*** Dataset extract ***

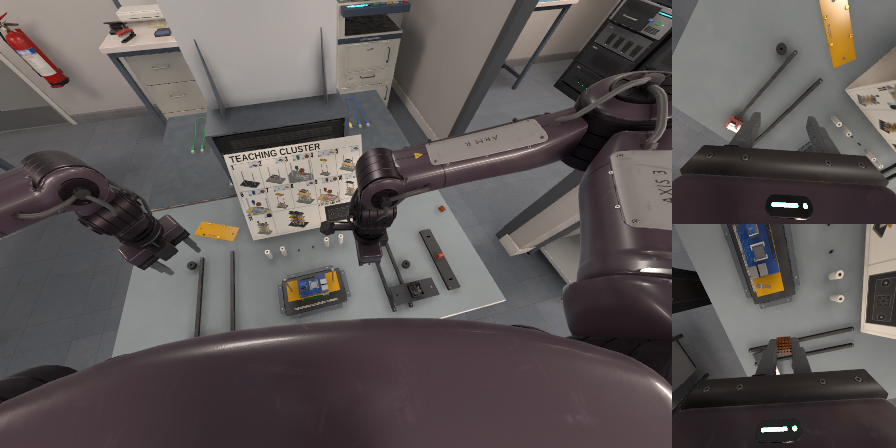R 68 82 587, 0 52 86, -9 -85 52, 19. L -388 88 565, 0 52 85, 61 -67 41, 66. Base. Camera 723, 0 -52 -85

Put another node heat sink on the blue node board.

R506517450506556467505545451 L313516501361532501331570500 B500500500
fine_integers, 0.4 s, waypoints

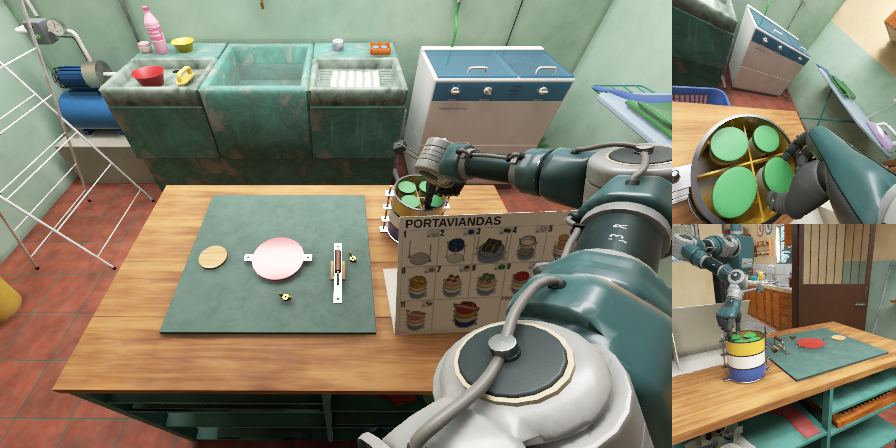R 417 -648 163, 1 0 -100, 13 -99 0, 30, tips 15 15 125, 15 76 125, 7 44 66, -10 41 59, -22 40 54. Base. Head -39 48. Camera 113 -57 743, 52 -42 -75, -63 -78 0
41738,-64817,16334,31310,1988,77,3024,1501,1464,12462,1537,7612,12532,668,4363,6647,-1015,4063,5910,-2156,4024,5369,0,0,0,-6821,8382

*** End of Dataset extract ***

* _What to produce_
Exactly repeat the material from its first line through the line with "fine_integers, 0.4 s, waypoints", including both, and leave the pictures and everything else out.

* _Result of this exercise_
R 68 82 587, 0 52 86, -9 -85 52, 19. L -388 88 565, 0 52 85, 61 -67 41, 66. Base. Camera 723, 0 -52 -85

Put another node heat sink on the blue node board.

R506517450506556467505545451 L313516501361532501331570500 B500500500
fine_integers, 0.4 s, waypoints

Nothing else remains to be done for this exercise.